MCAI Narrative Vision: Coercive Narrative Governance
A Post-Conservative, Post-Market Trumpian Paradigm
Executive Summary:
MimdCast AI models the principles of conservative free market economics through historical presidential comparison in order to stress test and forecast the trajectory of American policy under narrative-driven governance.
This white paper explores the emergence of a new governance model under Donald Trump—Coercive Narrative Governance (CNG)—which departs sharply from classical conservative economic theory and free market principles. By examining Trump’s use of narrative enforcement, regulatory discretion, and institutional subordination, we analyze a post-conservative paradigm through the lenses of Narrative Economics (Robert Shiller), Behavioral Economics (Thaler & Kahneman), and Law and Economics (Friedman, Coase, Posner). The paper assesses policy impacts on market institutions, legal integrity, and voter expectations, offering a theoretical model to understand the long-term consequences of narrative-dominant political economies.

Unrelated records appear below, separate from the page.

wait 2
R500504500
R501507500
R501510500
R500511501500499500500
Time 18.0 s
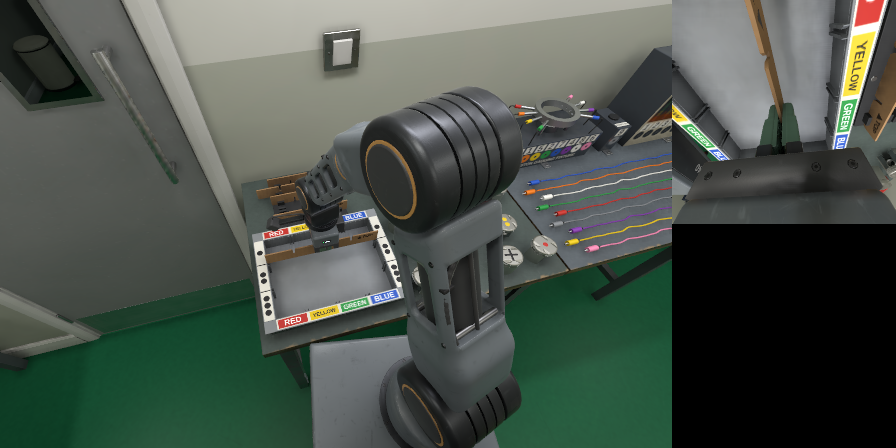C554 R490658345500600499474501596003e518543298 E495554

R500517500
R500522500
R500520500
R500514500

This analysis is supported by MindCast AI, a cognitive simulation platform which models decision behavior through Cognitive Digital Twins (CDTs). These CDTs simulate the judgment patterns of thinkers like Friedman, Coase, and Shiller, allowing for dynamic scenario modeling of how economic, legal, and narrative systems interact under stress. By using the MindCast AI CDT framework, this white paper offers not just a static comparison of ideologies—but a simulated foresight model of governance drift, narrative contagion, and market uncertainty.

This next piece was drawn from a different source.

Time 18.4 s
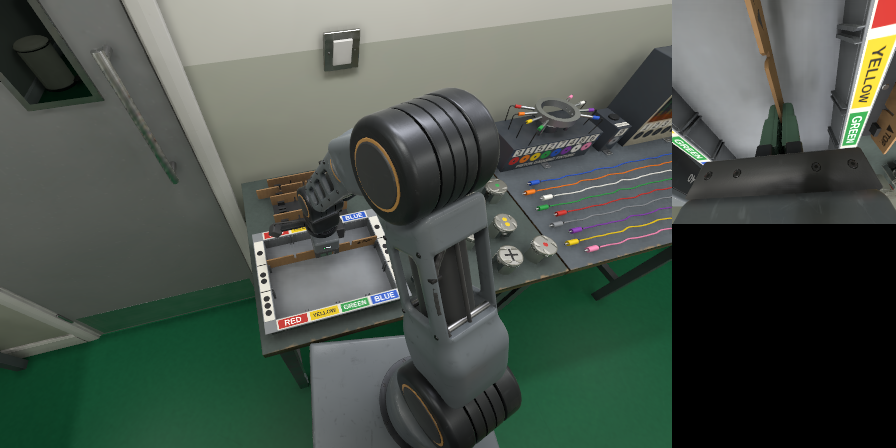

I. Introduction: From Reaganomics to Narrative Dominion
These findings draw from CDT simulations run through the MindCast AI platform.

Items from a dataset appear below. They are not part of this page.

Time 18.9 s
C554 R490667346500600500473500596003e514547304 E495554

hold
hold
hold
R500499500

Conservative economic thought, rooted in limited government, free enterprise, and institutional rule adherence, reached its apex under the Reagan administration. Donald Trump, though rhetorically aligned with this tradition, operated under a vastly different model—governing not through policy consistency but narrative compliance. The Trump administration introduced a paradigm where political survival and institutional relevance depended on one's alignment with the dominant narrative rather than adherence to legal norms or economic rationality.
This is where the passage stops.